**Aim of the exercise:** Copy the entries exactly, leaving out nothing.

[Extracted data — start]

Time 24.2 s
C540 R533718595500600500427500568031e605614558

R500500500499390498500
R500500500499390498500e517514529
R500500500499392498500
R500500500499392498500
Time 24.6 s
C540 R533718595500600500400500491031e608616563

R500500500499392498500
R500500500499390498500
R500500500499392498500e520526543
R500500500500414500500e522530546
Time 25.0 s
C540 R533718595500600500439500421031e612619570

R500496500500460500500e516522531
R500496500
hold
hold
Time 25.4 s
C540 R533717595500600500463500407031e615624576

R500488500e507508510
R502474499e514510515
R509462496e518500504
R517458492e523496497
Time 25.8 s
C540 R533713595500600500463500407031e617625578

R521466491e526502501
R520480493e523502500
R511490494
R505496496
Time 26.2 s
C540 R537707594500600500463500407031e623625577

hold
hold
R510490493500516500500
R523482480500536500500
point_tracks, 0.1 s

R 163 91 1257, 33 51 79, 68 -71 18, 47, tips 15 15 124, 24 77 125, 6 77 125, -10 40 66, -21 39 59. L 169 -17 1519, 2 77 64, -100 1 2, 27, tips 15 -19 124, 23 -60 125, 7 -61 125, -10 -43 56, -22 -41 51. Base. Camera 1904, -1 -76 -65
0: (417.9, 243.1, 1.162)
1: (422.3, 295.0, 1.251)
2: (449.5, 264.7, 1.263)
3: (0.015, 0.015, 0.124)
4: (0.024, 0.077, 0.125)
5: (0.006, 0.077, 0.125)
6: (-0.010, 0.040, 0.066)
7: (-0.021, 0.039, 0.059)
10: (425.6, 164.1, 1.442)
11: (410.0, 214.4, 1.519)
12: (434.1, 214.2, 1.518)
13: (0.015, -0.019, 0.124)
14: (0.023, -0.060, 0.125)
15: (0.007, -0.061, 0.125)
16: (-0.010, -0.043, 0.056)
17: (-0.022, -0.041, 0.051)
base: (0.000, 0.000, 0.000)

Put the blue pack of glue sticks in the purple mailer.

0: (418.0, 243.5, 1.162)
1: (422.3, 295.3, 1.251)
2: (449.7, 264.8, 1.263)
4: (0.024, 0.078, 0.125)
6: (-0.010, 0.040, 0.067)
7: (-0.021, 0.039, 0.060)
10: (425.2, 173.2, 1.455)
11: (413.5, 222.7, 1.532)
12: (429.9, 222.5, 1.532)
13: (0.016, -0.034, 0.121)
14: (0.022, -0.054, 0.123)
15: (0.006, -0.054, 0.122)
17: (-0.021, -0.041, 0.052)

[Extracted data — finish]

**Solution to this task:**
Time 24.2 s
C540 R533718595500600500427500568031e605614558

R500500500499390498500
R500500500499390498500e517514529
R500500500499392498500
R500500500499392498500
Time 24.6 s
C540 R533718595500600500400500491031e608616563

R500500500499392498500
R500500500499390498500
R500500500499392498500e520526543
R500500500500414500500e522530546
Time 25.0 s
C540 R533718595500600500439500421031e612619570

R500496500500460500500e516522531
R500496500
hold
hold
Time 25.4 s
C540 R533717595500600500463500407031e615624576

R500488500e507508510
R502474499e514510515
R509462496e518500504
R517458492e523496497
Time 25.8 s
C540 R533713595500600500463500407031e617625578

R521466491e526502501
R520480493e523502500
R511490494
R505496496
Time 26.2 s
C540 R537707594500600500463500407031e623625577

hold
hold
R510490493500516500500
R523482480500536500500
point_tracks, 0.1 s

R 163 91 1257, 33 51 79, 68 -71 18, 47, tips 15 15 124, 24 77 125, 6 77 125, -10 40 66, -21 39 59. L 169 -17 1519, 2 77 64, -100 1 2, 27, tips 15 -19 124, 23 -60 125, 7 -61 125, -10 -43 56, -22 -41 51. Base. Camera 1904, -1 -76 -65
0: (417.9, 243.1, 1.162)
1: (422.3, 295.0, 1.251)
2: (449.5, 264.7, 1.263)
3: (0.015, 0.015, 0.124)
4: (0.024, 0.077, 0.125)
5: (0.006, 0.077, 0.125)
6: (-0.010, 0.040, 0.066)
7: (-0.021, 0.039, 0.059)
10: (425.6, 164.1, 1.442)
11: (410.0, 214.4, 1.519)
12: (434.1, 214.2, 1.518)
13: (0.015, -0.019, 0.124)
14: (0.023, -0.060, 0.125)
15: (0.007, -0.061, 0.125)
16: (-0.010, -0.043, 0.056)
17: (-0.022, -0.041, 0.051)
base: (0.000, 0.000, 0.000)

Put the blue pack of glue sticks in the purple mailer.

0: (418.0, 243.5, 1.162)
1: (422.3, 295.3, 1.251)
2: (449.7, 264.8, 1.263)
4: (0.024, 0.078, 0.125)
6: (-0.010, 0.040, 0.067)
7: (-0.021, 0.039, 0.060)
10: (425.2, 173.2, 1.455)
11: (413.5, 222.7, 1.532)
12: (429.9, 222.5, 1.532)
13: (0.016, -0.034, 0.121)
14: (0.022, -0.054, 0.123)
15: (0.006, -0.054, 0.122)
17: (-0.021, -0.041, 0.052)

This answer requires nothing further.